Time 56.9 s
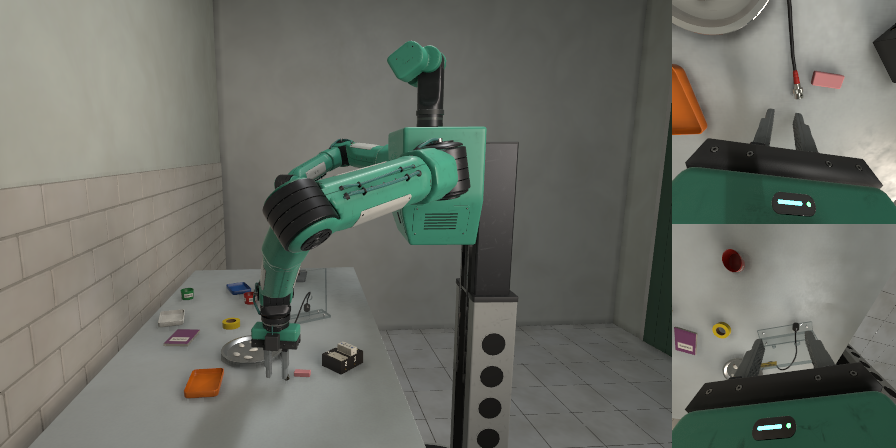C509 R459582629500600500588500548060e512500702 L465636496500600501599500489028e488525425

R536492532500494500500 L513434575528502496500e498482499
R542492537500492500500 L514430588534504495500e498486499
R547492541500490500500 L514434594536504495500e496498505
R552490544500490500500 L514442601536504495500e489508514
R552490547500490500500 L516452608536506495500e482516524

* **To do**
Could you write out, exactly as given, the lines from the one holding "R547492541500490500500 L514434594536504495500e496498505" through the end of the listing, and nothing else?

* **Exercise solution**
R547492541500490500500 L514434594536504495500e496498505
R552490544500490500500 L514442601536504495500e489508514
R552490547500490500500 L516452608536506495500e482516524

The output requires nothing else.